Research output: Contribution to journalArticle

53 Citations (Scopus)

Abstract

Background: The Apc Min/+ mouse, an animal model of colorectal cancer and cachexia, has a heterologous mutation in the Apc tumor suppressor gene, predisposing the mouse to intestinal and colon tumor development. This mouse develops intestinal polyps by ~4weeks of age, and loses body weight gradually between ~14 and ~20weeks of age.
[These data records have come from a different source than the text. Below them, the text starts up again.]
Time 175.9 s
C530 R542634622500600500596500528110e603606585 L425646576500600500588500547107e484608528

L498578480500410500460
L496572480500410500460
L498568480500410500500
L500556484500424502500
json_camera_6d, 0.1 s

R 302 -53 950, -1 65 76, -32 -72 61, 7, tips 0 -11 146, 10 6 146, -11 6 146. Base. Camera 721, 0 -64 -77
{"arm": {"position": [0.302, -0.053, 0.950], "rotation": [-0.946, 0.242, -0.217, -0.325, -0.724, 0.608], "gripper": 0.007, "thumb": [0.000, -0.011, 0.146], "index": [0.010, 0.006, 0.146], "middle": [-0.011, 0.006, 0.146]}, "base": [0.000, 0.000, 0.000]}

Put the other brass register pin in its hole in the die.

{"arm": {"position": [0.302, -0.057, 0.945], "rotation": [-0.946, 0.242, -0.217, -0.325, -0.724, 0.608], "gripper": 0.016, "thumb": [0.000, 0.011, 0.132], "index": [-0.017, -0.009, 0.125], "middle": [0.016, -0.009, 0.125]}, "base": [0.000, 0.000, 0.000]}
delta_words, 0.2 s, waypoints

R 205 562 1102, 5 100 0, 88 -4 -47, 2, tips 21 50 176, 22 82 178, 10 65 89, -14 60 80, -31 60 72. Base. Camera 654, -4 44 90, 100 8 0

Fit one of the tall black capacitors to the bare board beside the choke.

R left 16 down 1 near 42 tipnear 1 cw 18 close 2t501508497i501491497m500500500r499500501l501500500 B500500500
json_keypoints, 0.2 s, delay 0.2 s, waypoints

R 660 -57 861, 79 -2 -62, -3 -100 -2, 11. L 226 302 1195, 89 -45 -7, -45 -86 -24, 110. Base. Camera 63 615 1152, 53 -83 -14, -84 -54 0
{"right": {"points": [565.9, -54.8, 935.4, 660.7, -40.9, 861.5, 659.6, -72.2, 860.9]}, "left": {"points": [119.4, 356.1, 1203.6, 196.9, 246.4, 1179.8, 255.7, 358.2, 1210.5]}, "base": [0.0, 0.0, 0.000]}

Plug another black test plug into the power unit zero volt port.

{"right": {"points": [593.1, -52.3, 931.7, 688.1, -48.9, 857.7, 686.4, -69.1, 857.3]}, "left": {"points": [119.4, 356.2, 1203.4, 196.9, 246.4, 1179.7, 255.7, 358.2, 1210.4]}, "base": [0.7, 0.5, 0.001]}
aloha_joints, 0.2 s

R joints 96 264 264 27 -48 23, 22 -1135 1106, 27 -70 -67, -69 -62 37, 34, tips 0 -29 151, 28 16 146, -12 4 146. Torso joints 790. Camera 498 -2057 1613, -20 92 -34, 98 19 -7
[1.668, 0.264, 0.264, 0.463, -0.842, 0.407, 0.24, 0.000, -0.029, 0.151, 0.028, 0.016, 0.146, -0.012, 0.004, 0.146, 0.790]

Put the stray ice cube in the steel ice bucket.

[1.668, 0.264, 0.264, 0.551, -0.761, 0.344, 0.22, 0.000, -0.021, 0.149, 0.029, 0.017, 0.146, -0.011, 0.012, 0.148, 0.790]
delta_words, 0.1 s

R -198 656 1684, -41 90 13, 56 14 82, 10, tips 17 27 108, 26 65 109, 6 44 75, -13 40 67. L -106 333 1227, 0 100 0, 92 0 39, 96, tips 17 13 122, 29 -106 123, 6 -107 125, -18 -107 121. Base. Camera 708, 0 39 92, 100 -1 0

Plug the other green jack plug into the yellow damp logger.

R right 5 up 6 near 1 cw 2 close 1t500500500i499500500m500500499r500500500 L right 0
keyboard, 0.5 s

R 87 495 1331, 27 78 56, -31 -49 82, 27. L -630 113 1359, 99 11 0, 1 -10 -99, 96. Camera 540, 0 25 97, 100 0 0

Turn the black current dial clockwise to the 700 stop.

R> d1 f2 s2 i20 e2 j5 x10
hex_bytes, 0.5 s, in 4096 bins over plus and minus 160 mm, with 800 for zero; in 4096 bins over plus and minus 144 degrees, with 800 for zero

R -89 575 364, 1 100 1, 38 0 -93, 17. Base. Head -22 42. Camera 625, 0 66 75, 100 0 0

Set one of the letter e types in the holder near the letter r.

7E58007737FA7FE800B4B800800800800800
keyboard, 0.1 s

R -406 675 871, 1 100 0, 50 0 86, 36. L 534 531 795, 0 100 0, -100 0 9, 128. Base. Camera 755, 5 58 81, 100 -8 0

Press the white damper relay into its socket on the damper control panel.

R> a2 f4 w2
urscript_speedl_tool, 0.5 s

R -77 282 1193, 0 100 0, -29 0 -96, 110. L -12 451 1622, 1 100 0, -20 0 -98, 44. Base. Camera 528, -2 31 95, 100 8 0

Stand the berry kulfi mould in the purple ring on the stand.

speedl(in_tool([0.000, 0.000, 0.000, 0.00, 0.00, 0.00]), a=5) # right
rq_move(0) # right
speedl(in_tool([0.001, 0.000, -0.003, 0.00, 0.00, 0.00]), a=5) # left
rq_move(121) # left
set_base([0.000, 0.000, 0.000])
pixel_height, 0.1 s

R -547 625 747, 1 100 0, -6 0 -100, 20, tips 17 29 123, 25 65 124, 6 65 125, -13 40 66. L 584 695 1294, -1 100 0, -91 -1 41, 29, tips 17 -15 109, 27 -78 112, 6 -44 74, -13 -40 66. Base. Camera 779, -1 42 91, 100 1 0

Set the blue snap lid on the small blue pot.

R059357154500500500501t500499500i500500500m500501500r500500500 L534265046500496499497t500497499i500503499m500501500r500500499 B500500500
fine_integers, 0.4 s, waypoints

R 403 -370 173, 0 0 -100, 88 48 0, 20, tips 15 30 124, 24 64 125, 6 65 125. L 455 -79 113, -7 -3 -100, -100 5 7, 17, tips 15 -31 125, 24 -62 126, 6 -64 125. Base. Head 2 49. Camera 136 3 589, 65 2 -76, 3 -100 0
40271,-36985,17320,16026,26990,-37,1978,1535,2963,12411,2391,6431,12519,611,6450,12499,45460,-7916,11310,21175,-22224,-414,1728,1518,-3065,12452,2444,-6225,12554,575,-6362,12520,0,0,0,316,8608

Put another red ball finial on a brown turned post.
The strengths of this cachexia model derive from several features that mimic human cancer, including a gradual increase in tumor burden, chronic inflammation, and anemia. Little is known about the role of gut barrier dysfunction and endotoxemia in the development of cancer cachexia. We sought to determine how gut permeability and resultant endotoxemia change with the progression of cachexia. Methods: Intestinal gut barrier integrity was assessed by permeability to FITC-dextran (MW av=4000kDa; FD4). Plasma glucose and triglycerides were measured by enzymatic assays, IL-6 by enzyme-linked immunosorbent assay, and endotoxin by the limulus amoebocyte assay. Body temperature was measured using a rectal probe. Results: Progression of cachexia was accompanied by development of gut barrier dysfunction (permeability to FD4), hypertrophy of mesenteric lymph nodes, and an increase in plasma endotoxin concentration. Changes in blood glucose and glucose tolerance, plasma IL-6, triglycerides, and body temperature were characteristic of endotoxemia. Conclusion: We propose a role for gut barrier dysfunction (GBD) and subsequent endotoxemia in the development of inflammation and progression of cachexia in the Apc Min/+ mouse.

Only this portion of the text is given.